Binary search tree lookup

std::map<std::string, FormatterType> map_index = {
  { "text", simple_formatter },
  { "integer", integer_formatter },
  { "decimal", decimal_formatter },
  { "currency", currency_formatter },
  { "date", date_formatter },
  { "date-local", date_local_formatter },
  { "time", time_formatter },
  { "time-local", time_local_formatter },
  { "enum", enum_formatter },
  { "duration", duration_formatter }
};

FormatterType map_t2e(std::string name)
{
  auto it = map_index.find(name);
  return (it != map_index.end()) ? it->second : simple_formatter;
}

Simple and obvious. And so is…

Hash table lookup

std::unordered_map<std::string, FormatterType> unordered_map_index = {
  { "text", simple_formatter },
  { "integer", integer_formatter },
  { "decimal", decimal_formatter },
  { "currency", currency_formatter },
  { "date", date_formatter },
  { "date-local", date_local_formatter },
  { "time", time_formatter },
  { "time-local", time_local_formatter },
  { "enum", enum_formatter },
  { "duration", duration_formatter }
};

FormatterType unordered_map_t2e(std::string name)
{
  auto it = unordered_map_index.find(name);
  return (it != unordered_map_index.end()) ? it->second : simple_formatter;
}

Testing

We will test these functions on random set of input strings that contains our tokens:

std::vector input;

void generate_input() {
  for (int n = 0; n < TOTAL_RUNS; ++n)
    input.push_back(std::string(input_tokens[std::rand() % ITEMS_IN(input_tokens)]));
}

To show the tendency I will test these functions on different sizes of enum sets : 4, 5, 6, 7, 8, 9 and 10 items per enum:

The result

As smaller the number below as faster the function performs.
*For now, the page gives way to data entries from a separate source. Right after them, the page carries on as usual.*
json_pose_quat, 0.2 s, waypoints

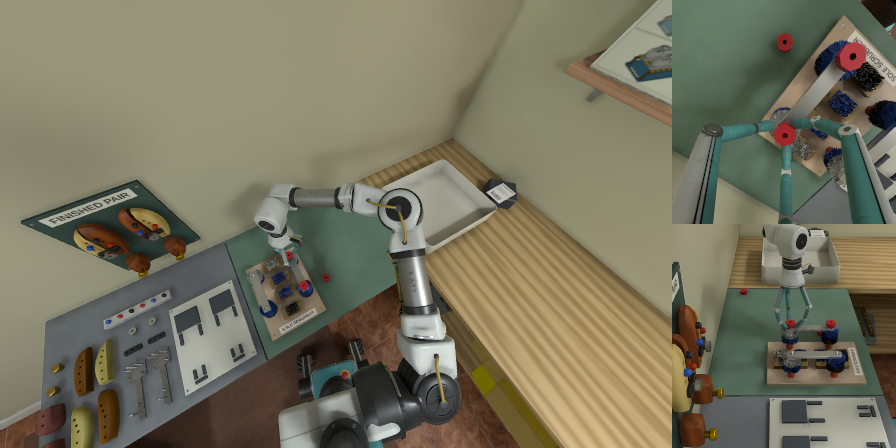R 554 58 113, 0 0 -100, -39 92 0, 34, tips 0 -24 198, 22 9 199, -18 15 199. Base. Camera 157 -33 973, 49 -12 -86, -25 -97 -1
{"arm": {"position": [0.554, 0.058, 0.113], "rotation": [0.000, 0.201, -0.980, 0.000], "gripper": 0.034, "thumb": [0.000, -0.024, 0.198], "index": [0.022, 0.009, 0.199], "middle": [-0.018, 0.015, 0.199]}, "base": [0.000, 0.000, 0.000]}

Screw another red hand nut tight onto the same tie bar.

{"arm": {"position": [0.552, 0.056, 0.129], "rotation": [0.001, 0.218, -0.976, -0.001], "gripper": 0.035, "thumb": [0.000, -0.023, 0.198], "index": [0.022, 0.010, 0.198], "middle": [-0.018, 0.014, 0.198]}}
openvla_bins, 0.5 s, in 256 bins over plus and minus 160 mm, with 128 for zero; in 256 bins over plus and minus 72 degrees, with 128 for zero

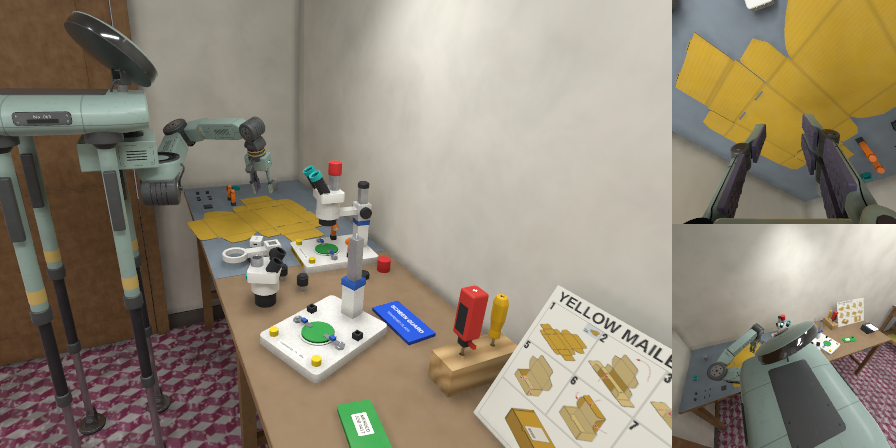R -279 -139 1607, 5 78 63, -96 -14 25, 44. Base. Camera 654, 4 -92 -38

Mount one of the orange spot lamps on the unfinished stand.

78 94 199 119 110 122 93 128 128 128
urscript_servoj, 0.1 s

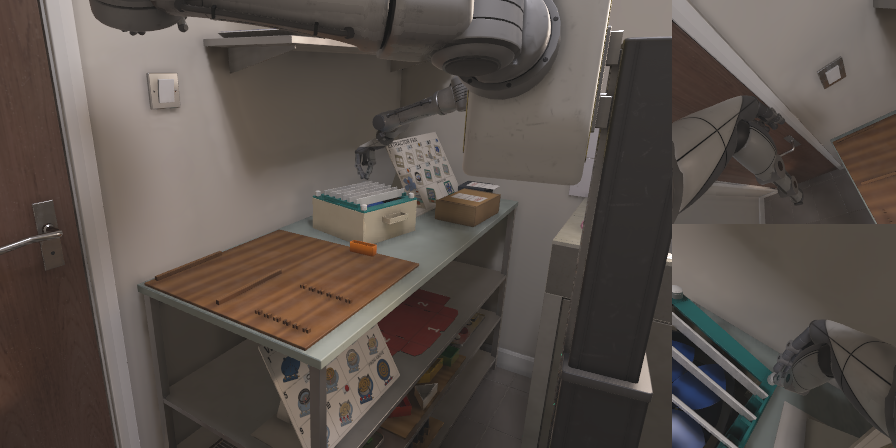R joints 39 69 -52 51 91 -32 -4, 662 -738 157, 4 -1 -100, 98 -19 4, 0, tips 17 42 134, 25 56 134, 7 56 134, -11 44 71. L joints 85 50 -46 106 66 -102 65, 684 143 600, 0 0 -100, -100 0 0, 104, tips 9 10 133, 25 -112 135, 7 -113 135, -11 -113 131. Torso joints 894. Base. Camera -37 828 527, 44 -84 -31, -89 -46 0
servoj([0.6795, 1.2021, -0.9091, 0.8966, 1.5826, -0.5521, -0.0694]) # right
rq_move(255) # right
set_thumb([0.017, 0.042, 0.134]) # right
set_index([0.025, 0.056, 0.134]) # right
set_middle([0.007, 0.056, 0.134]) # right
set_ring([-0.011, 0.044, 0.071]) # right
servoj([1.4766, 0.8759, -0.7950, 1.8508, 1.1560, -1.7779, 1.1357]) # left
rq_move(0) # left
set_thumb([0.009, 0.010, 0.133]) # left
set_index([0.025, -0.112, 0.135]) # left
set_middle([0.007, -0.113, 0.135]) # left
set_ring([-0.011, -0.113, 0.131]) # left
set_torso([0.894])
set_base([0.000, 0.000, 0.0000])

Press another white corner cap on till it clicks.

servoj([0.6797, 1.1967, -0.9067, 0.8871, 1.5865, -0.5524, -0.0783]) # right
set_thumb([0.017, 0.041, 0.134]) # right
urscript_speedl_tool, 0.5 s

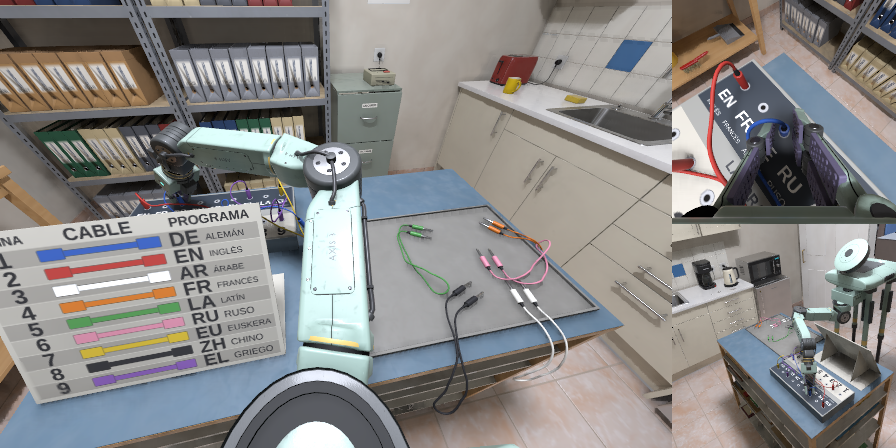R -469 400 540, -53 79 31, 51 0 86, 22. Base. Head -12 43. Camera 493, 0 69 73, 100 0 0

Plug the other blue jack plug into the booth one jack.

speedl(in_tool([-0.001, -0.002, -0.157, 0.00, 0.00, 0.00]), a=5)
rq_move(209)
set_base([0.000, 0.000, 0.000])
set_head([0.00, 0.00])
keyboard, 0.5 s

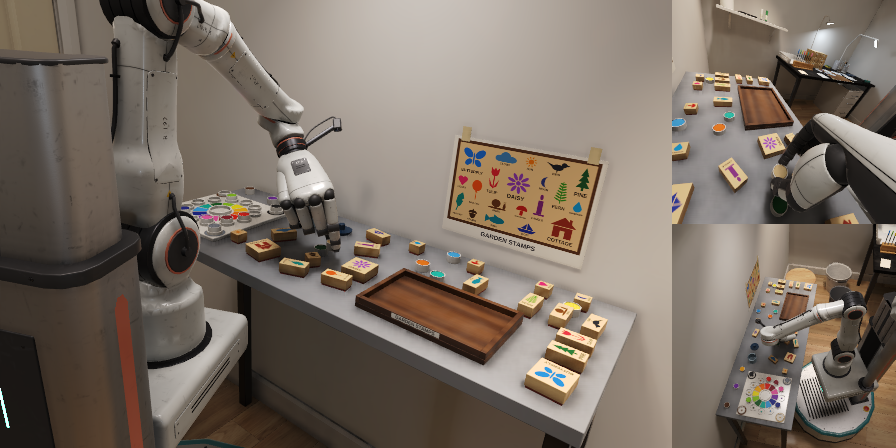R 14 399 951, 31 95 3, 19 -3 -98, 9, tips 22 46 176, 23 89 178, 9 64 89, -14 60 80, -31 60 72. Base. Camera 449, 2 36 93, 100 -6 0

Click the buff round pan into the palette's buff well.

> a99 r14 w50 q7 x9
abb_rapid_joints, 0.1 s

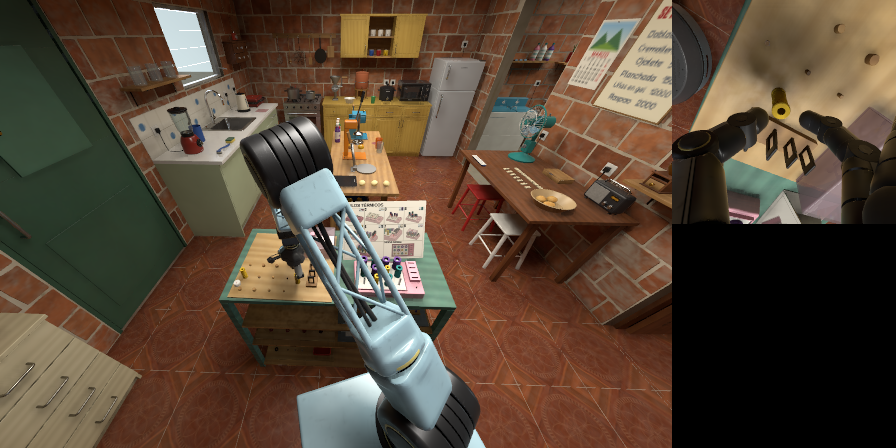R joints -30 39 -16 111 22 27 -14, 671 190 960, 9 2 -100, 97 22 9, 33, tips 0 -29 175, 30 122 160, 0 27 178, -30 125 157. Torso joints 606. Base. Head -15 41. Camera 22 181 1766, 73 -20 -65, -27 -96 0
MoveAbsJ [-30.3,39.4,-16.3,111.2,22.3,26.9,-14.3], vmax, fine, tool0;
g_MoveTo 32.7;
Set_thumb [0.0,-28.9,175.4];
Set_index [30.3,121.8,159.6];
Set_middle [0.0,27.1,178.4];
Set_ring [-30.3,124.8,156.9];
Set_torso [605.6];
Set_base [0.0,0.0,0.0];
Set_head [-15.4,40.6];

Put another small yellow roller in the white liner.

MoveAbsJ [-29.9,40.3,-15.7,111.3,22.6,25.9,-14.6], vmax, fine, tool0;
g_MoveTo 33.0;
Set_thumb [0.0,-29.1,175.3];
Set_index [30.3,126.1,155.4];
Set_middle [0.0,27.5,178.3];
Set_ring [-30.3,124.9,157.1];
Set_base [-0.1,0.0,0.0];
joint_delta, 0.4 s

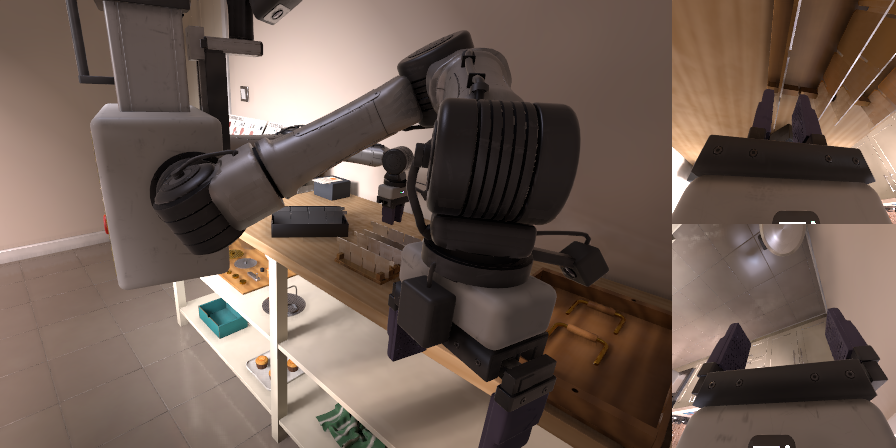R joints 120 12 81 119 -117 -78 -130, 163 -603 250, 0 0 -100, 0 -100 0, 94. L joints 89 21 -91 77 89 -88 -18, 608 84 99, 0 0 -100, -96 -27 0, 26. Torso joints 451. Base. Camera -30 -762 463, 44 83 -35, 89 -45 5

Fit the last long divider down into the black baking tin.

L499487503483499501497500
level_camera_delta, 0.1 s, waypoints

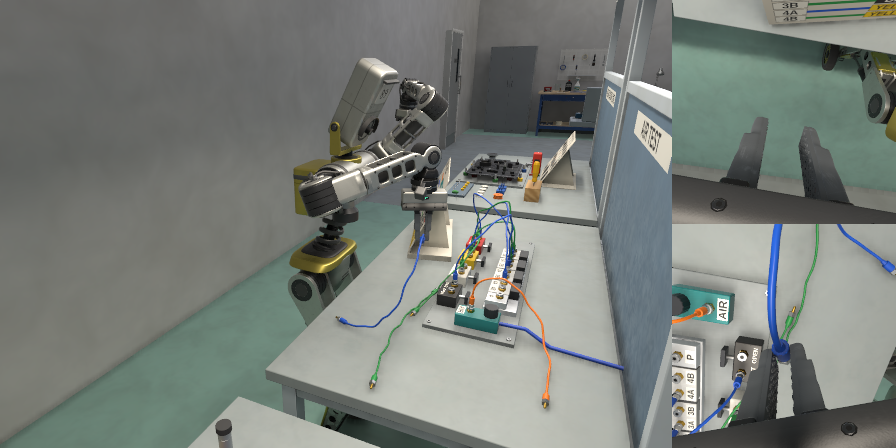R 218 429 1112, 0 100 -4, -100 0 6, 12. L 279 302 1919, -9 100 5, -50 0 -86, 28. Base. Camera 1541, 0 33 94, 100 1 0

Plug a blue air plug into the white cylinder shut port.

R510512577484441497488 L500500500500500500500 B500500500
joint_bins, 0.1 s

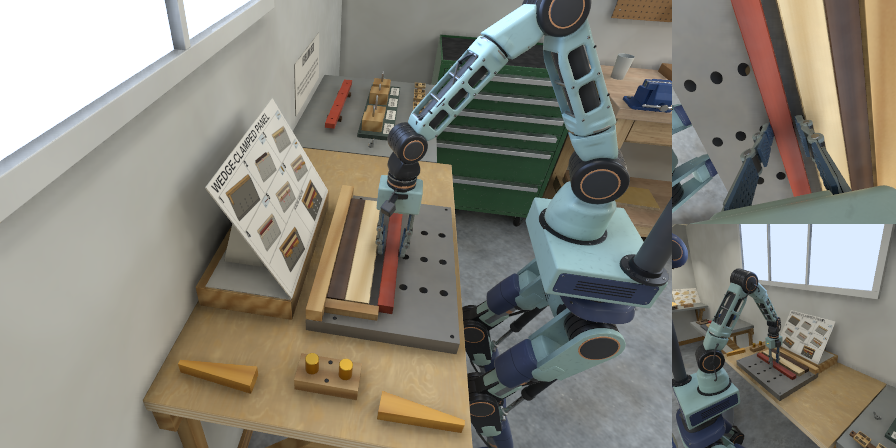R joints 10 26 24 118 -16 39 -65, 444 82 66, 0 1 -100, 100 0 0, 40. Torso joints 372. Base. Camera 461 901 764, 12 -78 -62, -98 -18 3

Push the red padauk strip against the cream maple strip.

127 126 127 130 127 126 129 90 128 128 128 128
Yellow cells mark best cases.

And here is the surprise – linear lookup, that is supposed to be the slowest, is actually the fastest on small enums:

enum items	std::map (sec)	std::u_map (sec)	linear (sec)
4	3.44	2.88	2.13
5	3.6	2.93	2.36
6	3.52	3.13	2.57
7	3.58	3.18	2.64
8	3.74	3.23	2.78
9	3.76	2.76	2.81
10	3.73	2.76	2.83

And the chart to visualize the results:

As lower the line – the better. That gray line above is our linear lookup results. As you see on small enums it is the champion.

Resume

1. On small enum sets linear lookup is better – that is O(N) outperforms O(1) !
2. On larger enum sets hash table will work better.
3. std::map (binary search tree) is the worst possible tool for implementation of such things.
4. The best one is so called perfect hash function like the one produced by the  gperf . It generates FSA (finite state automata) unique to the given set of items in enum. gperf based function takes 1.86 seconds to perform lookup on enum having 9 items.

So why is that?

The reason is that each lookup method has its own hidden cost of lookup preparation.

1. My linear lookup implementation has simply no preparation code – comparisons starts immediately.
2. For the hash map to start doing lookup it needs to compute hash value of given string – O(n) task, where n is the length of the string.
3. In binary search tree each left/right comparison is a O(n) task in worst case.
4. And perfect hash (FSA) does not require preparation code, yet input string is scanned strictly once.

Afterwords

You can take test application terrainformatica.com/experiments/t2e.zip

aux::chars primitive is a reduced version of aux-slice.h file aux-slice.h file from Sciter SDK. Sciter uses slices instead of strings pretty much everywhere. Strings are used too but only as a storage of characters.

In fact that slice construct is what makes D language of Walter Bright the Great so fast – arrays and strings there are slices – structures containing only {start,length} fields.